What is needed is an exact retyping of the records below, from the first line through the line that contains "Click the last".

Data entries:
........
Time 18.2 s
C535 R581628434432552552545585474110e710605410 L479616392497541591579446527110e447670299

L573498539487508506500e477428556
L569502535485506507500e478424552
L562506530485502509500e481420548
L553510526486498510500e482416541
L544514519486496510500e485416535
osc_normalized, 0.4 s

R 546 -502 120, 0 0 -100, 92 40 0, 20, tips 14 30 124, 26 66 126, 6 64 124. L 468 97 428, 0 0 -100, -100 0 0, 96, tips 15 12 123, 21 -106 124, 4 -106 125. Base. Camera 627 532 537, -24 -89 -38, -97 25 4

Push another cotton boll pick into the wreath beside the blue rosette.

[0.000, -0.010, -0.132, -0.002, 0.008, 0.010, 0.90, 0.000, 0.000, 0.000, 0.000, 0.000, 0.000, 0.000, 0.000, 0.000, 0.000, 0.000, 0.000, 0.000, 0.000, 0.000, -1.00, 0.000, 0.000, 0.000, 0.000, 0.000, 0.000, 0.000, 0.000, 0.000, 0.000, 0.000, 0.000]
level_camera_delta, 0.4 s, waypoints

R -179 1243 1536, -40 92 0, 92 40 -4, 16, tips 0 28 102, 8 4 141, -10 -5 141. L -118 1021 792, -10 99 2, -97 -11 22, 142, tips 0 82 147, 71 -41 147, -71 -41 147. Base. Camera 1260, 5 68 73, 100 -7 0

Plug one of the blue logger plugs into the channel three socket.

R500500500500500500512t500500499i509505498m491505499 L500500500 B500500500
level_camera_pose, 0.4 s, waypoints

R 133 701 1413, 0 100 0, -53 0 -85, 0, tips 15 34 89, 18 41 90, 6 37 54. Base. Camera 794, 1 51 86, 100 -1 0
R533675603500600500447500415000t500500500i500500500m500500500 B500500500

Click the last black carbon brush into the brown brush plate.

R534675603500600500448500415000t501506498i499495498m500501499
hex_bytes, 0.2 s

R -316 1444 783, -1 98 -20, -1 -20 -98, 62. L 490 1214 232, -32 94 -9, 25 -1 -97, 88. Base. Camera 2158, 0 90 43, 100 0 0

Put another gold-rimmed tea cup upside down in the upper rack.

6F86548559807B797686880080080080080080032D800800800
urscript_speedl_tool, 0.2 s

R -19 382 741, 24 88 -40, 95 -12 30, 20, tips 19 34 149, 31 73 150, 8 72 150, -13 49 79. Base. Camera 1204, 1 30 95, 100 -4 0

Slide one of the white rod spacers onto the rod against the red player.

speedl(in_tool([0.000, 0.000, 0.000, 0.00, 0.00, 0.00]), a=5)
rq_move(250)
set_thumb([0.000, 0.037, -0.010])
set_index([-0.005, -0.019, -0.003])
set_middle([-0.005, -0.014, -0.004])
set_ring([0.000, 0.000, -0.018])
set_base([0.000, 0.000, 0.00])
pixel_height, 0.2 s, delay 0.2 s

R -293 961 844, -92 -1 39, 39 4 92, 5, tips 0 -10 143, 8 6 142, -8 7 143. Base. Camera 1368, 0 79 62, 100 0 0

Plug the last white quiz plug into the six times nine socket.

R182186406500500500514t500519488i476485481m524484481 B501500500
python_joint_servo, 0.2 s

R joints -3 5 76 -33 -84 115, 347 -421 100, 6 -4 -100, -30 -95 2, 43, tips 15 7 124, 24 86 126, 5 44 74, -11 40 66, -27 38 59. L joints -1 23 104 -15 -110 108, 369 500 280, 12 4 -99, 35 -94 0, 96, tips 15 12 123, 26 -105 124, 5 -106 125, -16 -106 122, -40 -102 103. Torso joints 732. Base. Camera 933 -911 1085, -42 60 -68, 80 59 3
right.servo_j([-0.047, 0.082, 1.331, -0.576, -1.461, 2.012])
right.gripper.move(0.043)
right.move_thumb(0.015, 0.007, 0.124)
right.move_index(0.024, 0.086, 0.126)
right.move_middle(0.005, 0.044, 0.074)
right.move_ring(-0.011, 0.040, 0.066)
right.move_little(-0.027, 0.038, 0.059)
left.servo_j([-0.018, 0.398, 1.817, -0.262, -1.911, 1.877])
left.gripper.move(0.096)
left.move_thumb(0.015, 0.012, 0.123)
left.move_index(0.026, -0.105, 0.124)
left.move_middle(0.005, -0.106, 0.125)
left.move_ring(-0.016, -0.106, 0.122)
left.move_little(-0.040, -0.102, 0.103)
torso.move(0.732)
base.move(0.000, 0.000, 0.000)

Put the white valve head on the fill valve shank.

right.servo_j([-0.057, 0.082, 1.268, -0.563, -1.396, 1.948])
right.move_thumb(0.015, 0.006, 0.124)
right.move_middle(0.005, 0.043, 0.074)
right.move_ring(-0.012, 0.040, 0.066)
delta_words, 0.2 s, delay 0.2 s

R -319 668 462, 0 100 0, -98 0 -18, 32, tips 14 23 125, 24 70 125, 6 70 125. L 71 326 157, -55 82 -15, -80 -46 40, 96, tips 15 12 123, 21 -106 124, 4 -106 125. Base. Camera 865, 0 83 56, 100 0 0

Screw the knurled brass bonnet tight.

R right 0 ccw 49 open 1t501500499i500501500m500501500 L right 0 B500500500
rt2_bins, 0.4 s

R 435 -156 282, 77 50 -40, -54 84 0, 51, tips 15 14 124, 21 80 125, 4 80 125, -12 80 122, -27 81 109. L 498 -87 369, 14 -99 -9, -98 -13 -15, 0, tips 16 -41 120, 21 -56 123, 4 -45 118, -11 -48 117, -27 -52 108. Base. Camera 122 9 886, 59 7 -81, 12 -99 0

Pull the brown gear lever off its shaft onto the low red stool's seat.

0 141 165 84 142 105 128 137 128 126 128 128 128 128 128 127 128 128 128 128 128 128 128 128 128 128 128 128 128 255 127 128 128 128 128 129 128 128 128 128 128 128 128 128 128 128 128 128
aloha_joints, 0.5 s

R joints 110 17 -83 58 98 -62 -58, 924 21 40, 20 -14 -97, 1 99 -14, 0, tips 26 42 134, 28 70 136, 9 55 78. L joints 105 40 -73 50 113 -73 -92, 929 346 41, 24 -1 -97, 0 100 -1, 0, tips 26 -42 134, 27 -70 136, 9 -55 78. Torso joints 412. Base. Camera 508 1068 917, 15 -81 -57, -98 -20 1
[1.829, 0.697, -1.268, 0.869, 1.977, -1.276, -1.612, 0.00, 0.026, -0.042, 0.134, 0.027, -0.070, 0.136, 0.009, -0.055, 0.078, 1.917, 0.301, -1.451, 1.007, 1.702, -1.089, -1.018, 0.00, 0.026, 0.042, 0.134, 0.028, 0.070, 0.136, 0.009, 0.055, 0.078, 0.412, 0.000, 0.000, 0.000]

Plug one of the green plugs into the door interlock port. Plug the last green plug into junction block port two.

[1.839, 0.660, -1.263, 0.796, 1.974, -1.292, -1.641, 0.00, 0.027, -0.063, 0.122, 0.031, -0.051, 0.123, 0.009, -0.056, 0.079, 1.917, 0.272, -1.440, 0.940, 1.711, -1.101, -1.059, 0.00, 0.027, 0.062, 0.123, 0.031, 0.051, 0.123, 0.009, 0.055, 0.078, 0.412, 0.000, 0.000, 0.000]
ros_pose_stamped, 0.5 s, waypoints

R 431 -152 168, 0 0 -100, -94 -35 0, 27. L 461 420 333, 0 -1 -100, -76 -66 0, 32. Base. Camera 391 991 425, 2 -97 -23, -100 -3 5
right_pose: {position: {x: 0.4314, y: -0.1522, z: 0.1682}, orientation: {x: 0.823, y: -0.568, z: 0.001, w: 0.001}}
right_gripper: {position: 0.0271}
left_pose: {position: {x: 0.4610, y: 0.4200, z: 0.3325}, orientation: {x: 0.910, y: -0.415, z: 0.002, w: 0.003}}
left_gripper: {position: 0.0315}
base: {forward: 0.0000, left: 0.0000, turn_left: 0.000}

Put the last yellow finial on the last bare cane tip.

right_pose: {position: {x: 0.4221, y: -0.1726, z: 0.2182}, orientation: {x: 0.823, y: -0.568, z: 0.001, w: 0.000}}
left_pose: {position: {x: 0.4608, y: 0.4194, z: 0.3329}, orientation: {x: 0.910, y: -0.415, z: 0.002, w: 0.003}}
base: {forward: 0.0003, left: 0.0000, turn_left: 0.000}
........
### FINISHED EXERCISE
Time 18.2 s
C535 R581628434432552552545585474110e710605410 L479616392497541591579446527110e447670299

L573498539487508506500e477428556
L569502535485506507500e478424552
L562506530485502509500e481420548
L553510526486498510500e482416541
L544514519486496510500e485416535
osc_normalized, 0.4 s

R 546 -502 120, 0 0 -100, 92 40 0, 20, tips 14 30 124, 26 66 126, 6 64 124. L 468 97 428, 0 0 -100, -100 0 0, 96, tips 15 12 123, 21 -106 124, 4 -106 125. Base. Camera 627 532 537, -24 -89 -38, -97 25 4

Push another cotton boll pick into the wreath beside the blue rosette.

[0.000, -0.010, -0.132, -0.002, 0.008, 0.010, 0.90, 0.000, 0.000, 0.000, 0.000, 0.000, 0.000, 0.000, 0.000, 0.000, 0.000, 0.000, 0.000, 0.000, 0.000, 0.000, -1.00, 0.000, 0.000, 0.000, 0.000, 0.000, 0.000, 0.000, 0.000, 0.000, 0.000, 0.000, 0.000]
level_camera_delta, 0.4 s, waypoints

R -179 1243 1536, -40 92 0, 92 40 -4, 16, tips 0 28 102, 8 4 141, -10 -5 141. L -118 1021 792, -10 99 2, -97 -11 22, 142, tips 0 82 147, 71 -41 147, -71 -41 147. Base. Camera 1260, 5 68 73, 100 -7 0

Plug one of the blue logger plugs into the channel three socket.

R500500500500500500512t500500499i509505498m491505499 L500500500 B500500500
level_camera_pose, 0.4 s, waypoints

R 133 701 1413, 0 100 0, -53 0 -85, 0, tips 15 34 89, 18 41 90, 6 37 54. Base. Camera 794, 1 51 86, 100 -1 0
R533675603500600500447500415000t500500500i500500500m500500500 B500500500

Click the last black carbon brush into the brown brush plate.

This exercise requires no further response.